Experts have long argued that this violates international laws, as the Basel Convention, which went into force in 1992, prohibits the cross-border movement of hazardous waste, unless the country exporting it receives written consent prior – something which the West Bank has never done, as an occupied territory. Cancer, radioactivity, and birth defects As well as damage to the environment and agriculture, the rise of Israeli electronic waste being dumped in the West Bank has caused major health problems for locals.
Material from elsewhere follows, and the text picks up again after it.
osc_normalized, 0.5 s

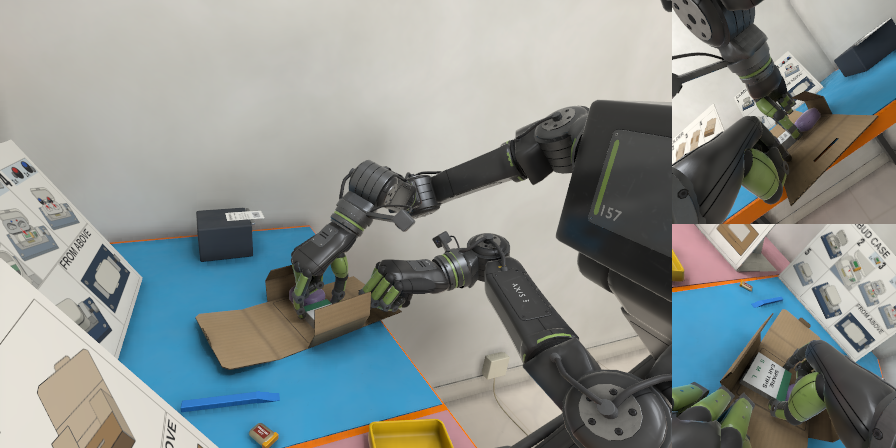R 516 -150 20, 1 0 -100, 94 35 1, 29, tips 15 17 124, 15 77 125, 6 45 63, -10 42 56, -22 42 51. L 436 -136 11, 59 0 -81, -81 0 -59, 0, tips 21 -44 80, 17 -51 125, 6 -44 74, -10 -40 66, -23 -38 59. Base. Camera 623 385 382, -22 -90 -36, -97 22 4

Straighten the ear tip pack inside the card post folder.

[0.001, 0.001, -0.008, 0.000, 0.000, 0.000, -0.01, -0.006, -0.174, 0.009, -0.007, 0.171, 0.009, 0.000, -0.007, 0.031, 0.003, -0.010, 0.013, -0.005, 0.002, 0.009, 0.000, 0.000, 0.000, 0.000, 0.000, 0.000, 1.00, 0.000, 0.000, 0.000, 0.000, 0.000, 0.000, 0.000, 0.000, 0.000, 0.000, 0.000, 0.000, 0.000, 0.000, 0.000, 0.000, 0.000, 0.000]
Abdul Rahman al-Tmaizi, the director of public relations and media at Idhna Municipality, previously told The New Arab that two workers had died because of a suspicious item exploding during the sorting and dismantling process, noting that workers often cannot distinguish dangerous materials.

According to Araj, based on Palestinian figures, the town of Idhna in the south of Hebron governorate receives between 200 and 500 tons of electronic waste every day. The waste is burned in more than 25 large workshops, 60–70 medium-sized workshops, around 100 small workshops, and more than 200 home-based operations.

Staff at waste facilities are frequently injured as they use basic equipment or separate items manually.

"The health data is alarming. Lung cancer is the most common cancer among men in the West Bank, accounting for 22.8% of all male cancer cases," Araj said.

The burning of electronic waste also releases dioxins, while heavy metals such as chromium, manganese, cobalt, nickel, copper, and lead contaminate soil and groundwater.

However, Araj says that due to the rise in burning of electronic waste in the West Bank, the risks now go beyond cancer.

"A soil analysis study in southern Hebron detected elevated levels of radioactive caesium—an element that should not normally be present in the soil—and linked it to increased rates of birth defects and infertility," he said.

"In the village of Shuqba, a paediatrician and a pharmacist told me that in 2021 alone there were 21 cases of birth defects, alongside a noticeable rise in miscarriages, infertility-related consultations, and the use of respiratory inhalers," Araj continued.

Iyad al-Rajoub, a 50-year-old copywriter from the village of al-Koum, told The New Arab that he has suffered from bronchial sensitivity for a decade, and his brother died of cancer aged 39.

"Imagine our lives. At first, we would close the windows when smoke spread, but as time passed, we got used to it, and it became part of our daily lives," he said.

Dr Muhammed Jamil Farajallah, an internal medicine and cardiology specialist at Hebron Governmental Hospital, and who also lives in the town of Idhna, said he has noticed a doubling of cancers over the last two decades, mostly found in the lungs and bladder.

"We are facing a health and environmental catastrophe that will worsen over time. In my belief, Idhna is one of the Palestinian towns with the highest cancer cases, as hardly a month goes by without someone being diagnosed," he explained.

"The high levels of toxic lead that seeps into the soil, or emissions from burning that spread in the air, including carbon monoxide, have all contributed to cancer in the lungs, bladder, bones, brain, and blood," he added.